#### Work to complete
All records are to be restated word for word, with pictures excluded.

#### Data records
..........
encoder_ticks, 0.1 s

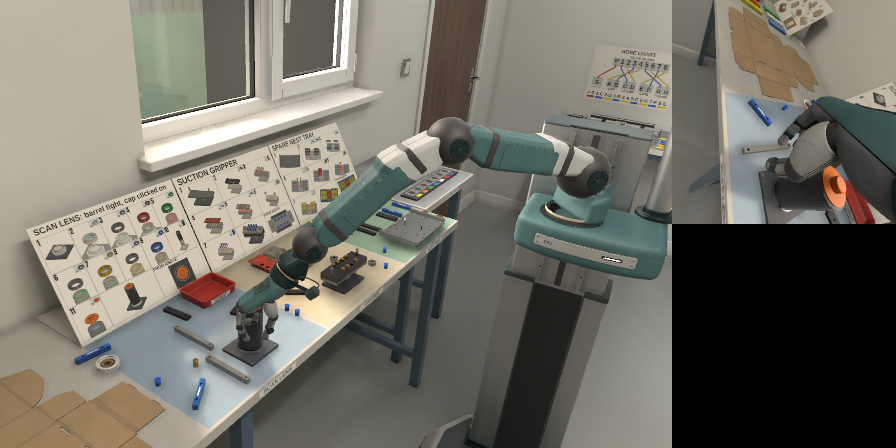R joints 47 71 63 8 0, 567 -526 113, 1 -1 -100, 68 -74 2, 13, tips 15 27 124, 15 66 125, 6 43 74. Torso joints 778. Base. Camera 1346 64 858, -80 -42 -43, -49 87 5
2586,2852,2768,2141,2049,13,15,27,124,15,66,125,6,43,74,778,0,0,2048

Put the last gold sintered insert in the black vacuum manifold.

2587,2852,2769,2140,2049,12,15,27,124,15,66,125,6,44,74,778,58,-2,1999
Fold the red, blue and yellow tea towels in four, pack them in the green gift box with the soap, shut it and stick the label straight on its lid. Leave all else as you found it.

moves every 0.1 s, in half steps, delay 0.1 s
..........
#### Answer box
encoder_ticks, 0.1 s

R joints 47 71 63 8 0, 567 -526 113, 1 -1 -100, 68 -74 2, 13, tips 15 27 124, 15 66 125, 6 43 74. Torso joints 778. Base. Camera 1346 64 858, -80 -42 -43, -49 87 5
2586,2852,2768,2141,2049,13,15,27,124,15,66,125,6,43,74,778,0,0,2048

Put the last gold sintered insert in the black vacuum manifold.

2587,2852,2769,2140,2049,12,15,27,124,15,66,125,6,44,74,778,58,-2,1999
Fold the red, blue and yellow tea towels in four, pack them in the green gift box with the soap, shut it and stick the label straight on its lid. Leave all else as you found it.

moves every 0.1 s, in half steps, delay 0.1 s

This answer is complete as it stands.